LeanCTX already implements this at the file level: 6 read modes + optional line ranges let the model — or the user — choose the right fidelity for each task.

3. Context Manager (Memory Architecture)

Performance drops when the context window is cluttered with irrelevant history.

LeanCTX manages this through:

  • Session Cache with Auto-TTL — Files tracked, diffs computed, stale entries purged.
  • Context Checkpointsctx_compress creates ultra-compact state summaries when conversations grow long.
  • Subagent Isolationfresh parameter and ctx_cache clear prevent stale cache hits when new agents spawn.
  • Sliding Window — The model sees the latest state, not the full history of every read.

4. Quality Guardrail (Output Verification)

Performance isn't just speed; it's accuracy. When the model receives focused, high-entropy input:

  • Reasoning improves — Less noise means more attention on logic nodes.
  • Deterministic anchoring — Compressed outputs preserve exact paths, variable names, and error locations.
  • Self-correction becomes cheaper — With lower token budgets consumed by input, more budget remains for iterative refinement.

The Hidden Metric: Entropy

The goal is to maximize Information Entropy per token.

If you send function, you've used 1 token to convey almost zero unique information — the AI already knows it's a function. If you send λ, you've used 1 token to convey a specific logical operation while saving space for the actual logic.

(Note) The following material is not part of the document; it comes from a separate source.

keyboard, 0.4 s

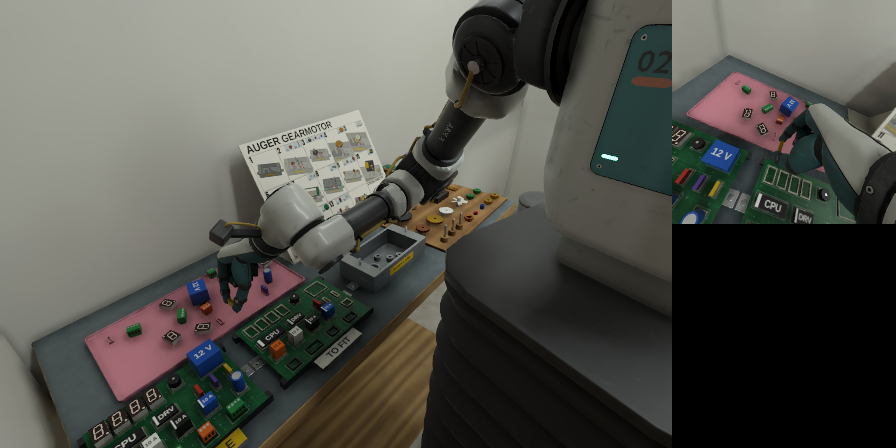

LeanCTX is a Lossless Minifier for Human Thought.

Brute Force vs. Cognitive Filter

Dimension Brute Force (Standard) Cognitive Filter (LeanCTX)
Data Sent Full files, raw logs, all history AST signatures, diffs, state summaries
Latency High (large input ingestion) Low (minimal token processing)
Reasoning Distracted by boilerplate Focused on logic nodes
Cost Linear (expensive) Logarithmic (high ROI)
Context Lifespan Burns through window fast Extends effective session length

Where We're Going

LeanCTX v2.1 delivers Dimension 1 (Compression) and Dimension 3 (Context Management) with:

  • 90+ CLI patterns, 14 tree-sitter languages, 21 MCP tools
  • Session cache with TTL, subagent isolation, delta reads
  • Context Continuity Protocol (CCP) — cross-session memory that persists across chat sessions and context compactions (~400 tokens vs ~50K cold start)
  • LITM-Aware Positioning — places critical information at attention-optimal positions (begin α=0.9, end γ=0.85) based on Liu et al., 2023
  • Persistent stats with USD tracking, visual dashboards, and shareable "Wrapped" reports
  • Project Benchmark Engine — real token measurements with tiktoken, latency tracking, AST-based preservation scoring, session simulation
  • Works with every MCP editor: Cursor, Copilot, Claude Code, Windsurf, Codex, Antigravity, OpenCode, OpenClaw

Future directions:

  • Semantic Routing — Automatic mode selection based on query intent
  • Multi-Agent Memory — Shared context graphs across parallel agents
  • Output Verification — Post-processing layer for accuracy guarantees
  • Adaptive Compression — ML-driven entropy thresholds per language and project

The end state: an AI that sees only what matters, remembers what's relevant, and reasons at maximum capacity.

Tokens are the new gold. Spend them wisely.